Chronic kidney disease progression was also explored, which the team defined as a 40% or more decline in eGFR (a standard measurement of kidney functioning), kidney failure, or death due to kidney functioning.

Compared to a placebo, an SGLT2 by itself reduced the risk of heart attack and stroke by 11% and hospitalization for heart failure or cardiovascular death by 23%. The effects on kidney disease progression were even more pronounced: an SGLT2 yielded a reduced risk of 33% compared to a placebo.

For each outcome, the addition of a GLP-1 resulted in an additional small reduction in risk. For cardiovascular disease-related hospitalizations and kidney disease progression, a GLP-1 further reduced risk by about 2%. For major cardiovascular events, a GLP-1 nearly doubled the protective effects, reducing risk by an additional 10%.

Safety and tolerability were also consistent when an SGLT2 was used individually or paired with a GLP-1, meaning there was not an increased number of adverse events when the drugs were used together.

“These data provide the strongest evidence that we have yet that using these two medications in combination is not only safe but highly effective and is likely to improve clinical outcomes for people with type 2 diabetes who have cardiovascular kidney disease,” said Neuen.

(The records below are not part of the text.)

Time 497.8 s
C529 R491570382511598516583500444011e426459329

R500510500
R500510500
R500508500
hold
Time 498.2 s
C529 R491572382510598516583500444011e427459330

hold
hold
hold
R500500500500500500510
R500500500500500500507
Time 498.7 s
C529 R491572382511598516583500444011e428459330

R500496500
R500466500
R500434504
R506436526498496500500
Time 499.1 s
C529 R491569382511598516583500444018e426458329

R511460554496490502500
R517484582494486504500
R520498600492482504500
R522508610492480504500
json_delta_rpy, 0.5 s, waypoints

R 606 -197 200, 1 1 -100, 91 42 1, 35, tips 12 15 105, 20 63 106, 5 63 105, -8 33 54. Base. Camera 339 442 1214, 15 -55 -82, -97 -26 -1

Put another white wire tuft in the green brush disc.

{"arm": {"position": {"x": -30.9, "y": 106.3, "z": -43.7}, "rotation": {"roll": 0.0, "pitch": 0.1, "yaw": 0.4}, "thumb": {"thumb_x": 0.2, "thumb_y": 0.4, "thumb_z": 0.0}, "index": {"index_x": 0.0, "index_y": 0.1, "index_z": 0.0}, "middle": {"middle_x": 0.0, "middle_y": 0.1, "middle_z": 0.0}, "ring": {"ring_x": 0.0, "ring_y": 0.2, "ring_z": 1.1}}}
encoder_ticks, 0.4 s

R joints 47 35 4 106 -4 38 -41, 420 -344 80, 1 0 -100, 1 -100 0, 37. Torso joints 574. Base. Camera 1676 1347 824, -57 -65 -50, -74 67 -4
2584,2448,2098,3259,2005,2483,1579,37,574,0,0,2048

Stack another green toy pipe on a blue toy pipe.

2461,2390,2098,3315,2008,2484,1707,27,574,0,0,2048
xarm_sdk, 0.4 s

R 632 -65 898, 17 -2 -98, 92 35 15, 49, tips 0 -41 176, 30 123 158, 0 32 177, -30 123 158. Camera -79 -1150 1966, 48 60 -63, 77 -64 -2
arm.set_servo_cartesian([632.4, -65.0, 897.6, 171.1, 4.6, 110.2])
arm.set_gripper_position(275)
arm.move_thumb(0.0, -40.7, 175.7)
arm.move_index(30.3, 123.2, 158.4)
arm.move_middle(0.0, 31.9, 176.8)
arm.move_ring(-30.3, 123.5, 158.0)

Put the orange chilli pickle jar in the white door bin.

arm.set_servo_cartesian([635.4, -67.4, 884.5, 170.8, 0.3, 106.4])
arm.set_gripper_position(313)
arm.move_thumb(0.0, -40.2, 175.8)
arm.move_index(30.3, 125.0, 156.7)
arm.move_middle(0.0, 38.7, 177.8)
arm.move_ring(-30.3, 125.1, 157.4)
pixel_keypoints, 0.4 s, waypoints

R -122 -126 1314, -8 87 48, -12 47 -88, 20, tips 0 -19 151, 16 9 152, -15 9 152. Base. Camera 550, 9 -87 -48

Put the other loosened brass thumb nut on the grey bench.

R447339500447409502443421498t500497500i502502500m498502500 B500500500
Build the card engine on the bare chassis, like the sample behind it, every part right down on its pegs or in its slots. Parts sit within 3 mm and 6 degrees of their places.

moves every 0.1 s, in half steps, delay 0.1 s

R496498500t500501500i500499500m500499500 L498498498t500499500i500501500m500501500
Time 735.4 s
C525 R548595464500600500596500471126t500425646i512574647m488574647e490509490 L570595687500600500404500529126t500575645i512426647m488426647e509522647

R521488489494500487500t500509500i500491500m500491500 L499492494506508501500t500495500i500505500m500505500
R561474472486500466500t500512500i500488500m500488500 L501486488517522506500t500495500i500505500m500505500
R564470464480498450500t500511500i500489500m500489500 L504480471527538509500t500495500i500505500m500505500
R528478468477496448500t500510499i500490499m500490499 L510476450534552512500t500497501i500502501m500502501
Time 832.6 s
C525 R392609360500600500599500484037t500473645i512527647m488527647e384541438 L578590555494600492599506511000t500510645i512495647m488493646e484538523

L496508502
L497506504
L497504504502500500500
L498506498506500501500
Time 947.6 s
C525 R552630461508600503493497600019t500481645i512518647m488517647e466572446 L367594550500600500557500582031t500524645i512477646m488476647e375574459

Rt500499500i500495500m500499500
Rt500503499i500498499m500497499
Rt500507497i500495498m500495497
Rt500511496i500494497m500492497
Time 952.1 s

The study is likely to grab the attention of doctors and healthcare organizations who are still evaluating and creating guidelines for these two relatively novel classes of drugs. The FDA first approved SGLT2 inhibitor, Invokana (canagliflozin), in 2013. GLP-1 drugs have been available for nearly 20 years, but have only recently taken the industry by storm due to blockbuster drugs like Ozempic and Zepbound capturing the attention of the public.

“In the new era of diabetes management where we have available medications such as GLP-1 receptor agonists and SGLT2 inhibitors, the goal is to understand which patient could benefit most from which treatment or treatment combination,” Mona Mashayekhi, MD, PhD, an Assistant Professor of Medicine in Diabetes, Endocrinology and Metabolism at the Vanderbilt University Medical Center who wasn’t affiliated with the study, told Healthline.

For patients with type 2 diabetes who are at risk for or already have comorbidities like kidney disease, heart failure, or cardiovascular disease, it appears there is a new world of potential in these drugs. Even for patients without diabetes, the benefits of GLP-1s and SGLT2s are a promising development.

“These medications are now recommended in people with heart failure and kidney disease, even if they do not have diabetes, because they have clear and important, clinically important benefits in preventing kidney failure and heart failure outcomes,” said Neuen.

In a meta-analysis involving more than 70,000 patients with diabetes, SGLT2 inhibitors improved outcomes for cardiovascular events like heart attack and stroke, hospitalizations, and kidney disease progression.

When an SGLT2 inhibitor was paired with a GLP-1 (the class of drugs that includes Ozempic and Mounjaro), there was an even greater reduction without any additional safety issues.

Experts told Healthline that the findings will help to better inform doctors about treating patients with certain comorbidities, including kidney disease and heart disease.